Camille Van Deputte is a postdoctoral researcher at the School of Anthropology and Ethnography Museum (SAME) and works with Professor Ramon Sarró. She is a recipient of the Fyssen Foundation scholarship, which offers junior scholars the opportunity to conduct postdoctoral research in prestigious university as Oxford University.
She defended her PhD thesis in social anthropology at Paris Nanterre University (France) in December 2023 titled “Êtres obligés. Jeunes hommes, femmes âgées et devineresses dans la région de Korhogo (Côte d’Ivoire)1” as a member of Laboratoire d’Ethnologie et de Sociologie Comparative (LESC).

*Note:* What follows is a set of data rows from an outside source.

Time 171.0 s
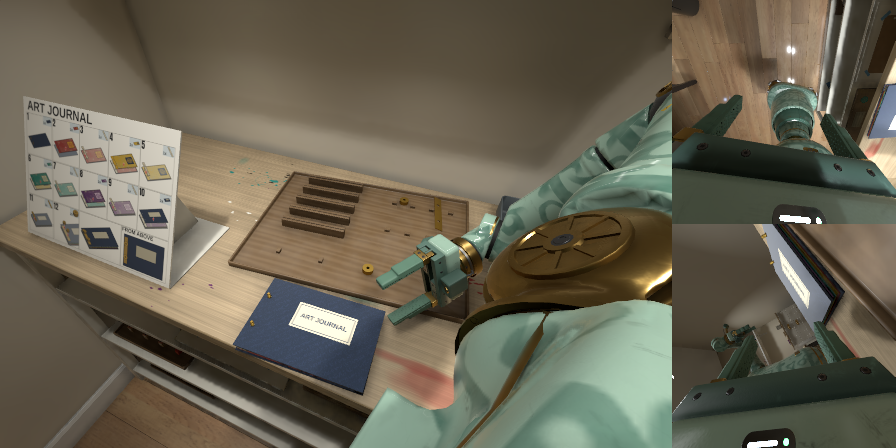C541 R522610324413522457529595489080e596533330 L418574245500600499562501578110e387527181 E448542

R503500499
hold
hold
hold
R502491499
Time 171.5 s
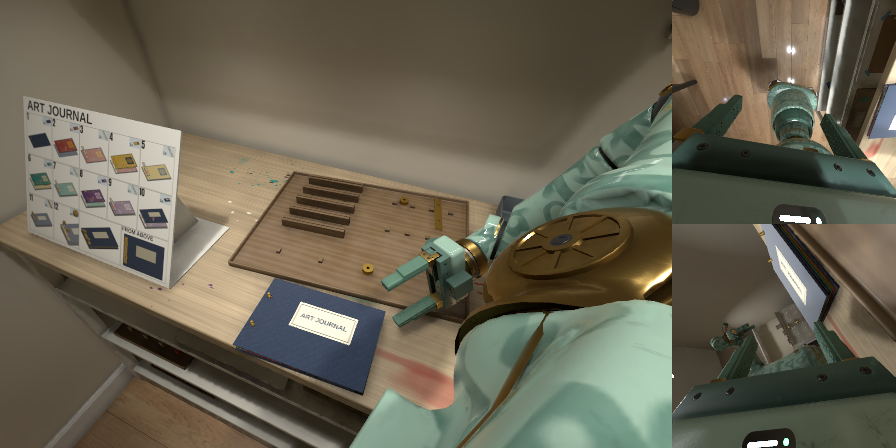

Based on ethnography conducted among young men, elderly women and diviners in the Korhogo region of Ivory Coast, her PhD thesis explores the everyday implementation of ties of interdependency and solidarities, which she calls relations of obligation. These relations contribute to the position of such persons in the social hierarchy. Young men remain as dependents despite their age and their aspirations to become heads of household. As a consequence of old age and widowhood, elderly women struggle for their livelihood. While attempting to uphold their responsibilities towards their offspring, especially their grand-children, they are increasingly dependent on the assistance of others. Insofar as diviners are concerned, they must constantly negotiate with both members of their human entourage and with the entities that have elected them (ancestors, spirits), whose interests are often opposed. Obligation, as a relational modality, opens up a new understanding of the everyday structuring of social relationships as much as of the personal experiences of youth, old age and the condition of being chosen by an invisible entity.